How to approximate an expression containing very large numbers? Ok so I have today found an expression that wolfram alpha breaks on. I think so anyhow.
I would like to evaluate (very roughly)
$$1-(\frac{1}{2^{1021}})^{6*10^{10}}\frac{2^{1021}!}{(2^{1021}-6*10^{10})!}$$
Wolfram Alpha answers that this expression is $1$ which is wrong and is the first expressions I've seen it stumble on (quite badly too).
The reason why it's wrong is that unless I made a mistake somewhere this is (roughly) the chance of getting a collision when choosing $6*10^{10}$ primes of length $2^{1024}$ uniformly at random. Since you should get a probability of one half after choosing roughly $2^{510}$ primes you should be getting something very close to zero after choosing "only" 60 billion. I have a few ideas how to approximate the result but the factorials are giving me trouble. 

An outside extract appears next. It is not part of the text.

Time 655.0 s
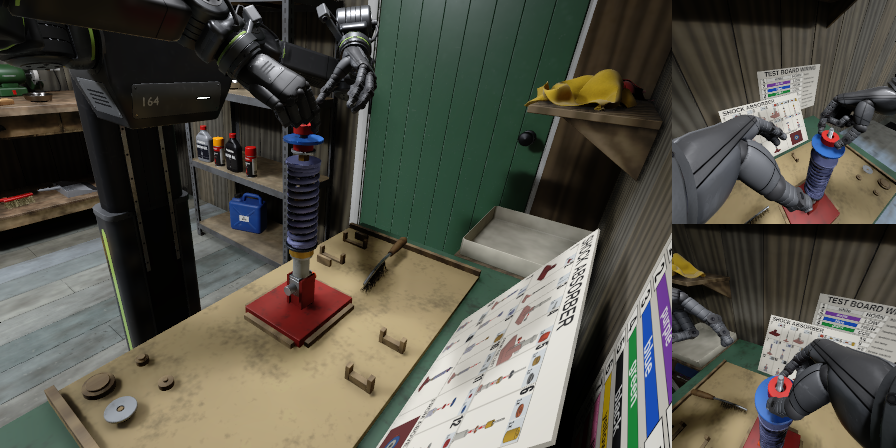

Any ideas on how to do this will be welcomed. Obviously any answer that can bound the number within a couple orders of magnitude would be great.
 A: We want $1-f(n,m)$, where $f(n,m) = \frac{n!}{(n-m)!} n^{-m}$, for $n = 2^{1021},\ \ m=6\cdot10^{10}$. 
Using Sage to first compute $\log(f(n,m))$:
R = RealField(prec=200)
def log_factorial(n):
    x = n + 1
    return (x - 1/2)*log(x) - x + log(2*pi)/2 + 1/(12*x)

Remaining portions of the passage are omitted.